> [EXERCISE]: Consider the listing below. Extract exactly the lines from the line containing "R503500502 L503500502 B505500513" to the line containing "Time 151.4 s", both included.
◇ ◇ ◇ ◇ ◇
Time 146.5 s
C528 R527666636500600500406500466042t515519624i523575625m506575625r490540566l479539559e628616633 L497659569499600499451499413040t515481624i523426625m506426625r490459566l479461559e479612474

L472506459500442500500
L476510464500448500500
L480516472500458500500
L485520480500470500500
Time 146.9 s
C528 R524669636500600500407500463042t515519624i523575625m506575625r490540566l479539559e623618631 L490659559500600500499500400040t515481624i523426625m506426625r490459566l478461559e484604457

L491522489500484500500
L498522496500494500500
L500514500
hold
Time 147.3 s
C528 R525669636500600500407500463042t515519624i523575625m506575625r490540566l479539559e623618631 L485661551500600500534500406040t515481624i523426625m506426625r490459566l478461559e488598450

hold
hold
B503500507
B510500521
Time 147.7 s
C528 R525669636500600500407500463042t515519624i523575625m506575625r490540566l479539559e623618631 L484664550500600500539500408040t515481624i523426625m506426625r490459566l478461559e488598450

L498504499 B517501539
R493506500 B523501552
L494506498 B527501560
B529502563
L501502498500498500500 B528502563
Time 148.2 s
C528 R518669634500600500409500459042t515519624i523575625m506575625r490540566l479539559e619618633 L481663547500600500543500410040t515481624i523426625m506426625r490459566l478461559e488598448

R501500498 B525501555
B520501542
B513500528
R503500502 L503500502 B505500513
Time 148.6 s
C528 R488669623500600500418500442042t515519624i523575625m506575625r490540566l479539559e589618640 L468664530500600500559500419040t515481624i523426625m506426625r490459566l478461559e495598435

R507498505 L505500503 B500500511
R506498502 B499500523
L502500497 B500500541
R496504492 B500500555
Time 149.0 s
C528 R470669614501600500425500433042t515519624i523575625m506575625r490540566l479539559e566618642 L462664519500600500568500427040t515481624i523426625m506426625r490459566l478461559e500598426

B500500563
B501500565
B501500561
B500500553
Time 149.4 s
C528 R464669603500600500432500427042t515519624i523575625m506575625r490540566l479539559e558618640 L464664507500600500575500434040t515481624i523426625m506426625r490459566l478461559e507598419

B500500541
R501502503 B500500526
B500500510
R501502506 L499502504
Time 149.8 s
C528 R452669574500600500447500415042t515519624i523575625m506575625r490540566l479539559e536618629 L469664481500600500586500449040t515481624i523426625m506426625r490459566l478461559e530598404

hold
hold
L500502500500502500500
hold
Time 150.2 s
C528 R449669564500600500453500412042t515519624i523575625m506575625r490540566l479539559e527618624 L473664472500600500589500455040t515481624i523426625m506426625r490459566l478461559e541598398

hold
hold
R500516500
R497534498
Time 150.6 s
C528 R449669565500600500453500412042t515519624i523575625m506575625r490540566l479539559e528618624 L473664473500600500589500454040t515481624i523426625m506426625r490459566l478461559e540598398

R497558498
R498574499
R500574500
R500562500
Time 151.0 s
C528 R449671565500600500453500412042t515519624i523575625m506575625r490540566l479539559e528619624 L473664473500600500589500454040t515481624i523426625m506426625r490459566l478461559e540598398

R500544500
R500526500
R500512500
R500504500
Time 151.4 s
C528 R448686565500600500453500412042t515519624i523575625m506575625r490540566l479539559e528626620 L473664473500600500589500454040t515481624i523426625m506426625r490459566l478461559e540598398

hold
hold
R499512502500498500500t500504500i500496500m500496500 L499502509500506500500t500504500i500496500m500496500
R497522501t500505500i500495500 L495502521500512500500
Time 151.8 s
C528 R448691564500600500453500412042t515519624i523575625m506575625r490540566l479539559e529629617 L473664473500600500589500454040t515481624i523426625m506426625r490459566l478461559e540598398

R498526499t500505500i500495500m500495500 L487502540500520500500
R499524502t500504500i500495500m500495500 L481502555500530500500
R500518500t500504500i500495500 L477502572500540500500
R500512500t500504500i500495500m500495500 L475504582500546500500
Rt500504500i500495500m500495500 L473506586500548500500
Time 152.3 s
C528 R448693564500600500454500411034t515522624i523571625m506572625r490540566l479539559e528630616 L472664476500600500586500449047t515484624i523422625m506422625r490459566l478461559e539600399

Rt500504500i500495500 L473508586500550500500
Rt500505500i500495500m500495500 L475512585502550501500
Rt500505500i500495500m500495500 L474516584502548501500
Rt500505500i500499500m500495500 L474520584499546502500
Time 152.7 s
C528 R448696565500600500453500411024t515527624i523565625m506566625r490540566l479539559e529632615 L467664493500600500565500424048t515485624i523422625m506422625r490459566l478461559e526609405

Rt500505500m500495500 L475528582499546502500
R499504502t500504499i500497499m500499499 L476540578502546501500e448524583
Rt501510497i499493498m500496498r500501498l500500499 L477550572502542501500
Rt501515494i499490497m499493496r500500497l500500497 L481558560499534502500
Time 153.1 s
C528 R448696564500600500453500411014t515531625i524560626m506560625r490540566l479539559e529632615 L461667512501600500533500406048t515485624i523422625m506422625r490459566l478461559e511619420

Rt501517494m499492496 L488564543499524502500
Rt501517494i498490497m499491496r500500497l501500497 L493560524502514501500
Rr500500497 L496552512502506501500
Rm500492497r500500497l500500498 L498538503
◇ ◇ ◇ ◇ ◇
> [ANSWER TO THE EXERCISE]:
R503500502 L503500502 B505500513
Time 148.6 s
C528 R488669623500600500418500442042t515519624i523575625m506575625r490540566l479539559e589618640 L468664530500600500559500419040t515481624i523426625m506426625r490459566l478461559e495598435

R507498505 L505500503 B500500511
R506498502 B499500523
L502500497 B500500541
R496504492 B500500555
Time 149.0 s
C528 R470669614501600500425500433042t515519624i523575625m506575625r490540566l479539559e566618642 L462664519500600500568500427040t515481624i523426625m506426625r490459566l478461559e500598426

B500500563
B501500565
B501500561
B500500553
Time 149.4 s
C528 R464669603500600500432500427042t515519624i523575625m506575625r490540566l479539559e558618640 L464664507500600500575500434040t515481624i523426625m506426625r490459566l478461559e507598419

B500500541
R501502503 B500500526
B500500510
R501502506 L499502504
Time 149.8 s
C528 R452669574500600500447500415042t515519624i523575625m506575625r490540566l479539559e536618629 L469664481500600500586500449040t515481624i523426625m506426625r490459566l478461559e530598404

hold
hold
L500502500500502500500
hold
Time 150.2 s
C528 R449669564500600500453500412042t515519624i523575625m506575625r490540566l479539559e527618624 L473664472500600500589500455040t515481624i523426625m506426625r490459566l478461559e541598398

hold
hold
R500516500
R497534498
Time 150.6 s
C528 R449669565500600500453500412042t515519624i523575625m506575625r490540566l479539559e528618624 L473664473500600500589500454040t515481624i523426625m506426625r490459566l478461559e540598398

R497558498
R498574499
R500574500
R500562500
Time 151.0 s
C528 R449671565500600500453500412042t515519624i523575625m506575625r490540566l479539559e528619624 L473664473500600500589500454040t515481624i523426625m506426625r490459566l478461559e540598398

R500544500
R500526500
R500512500
R500504500
Time 151.4 s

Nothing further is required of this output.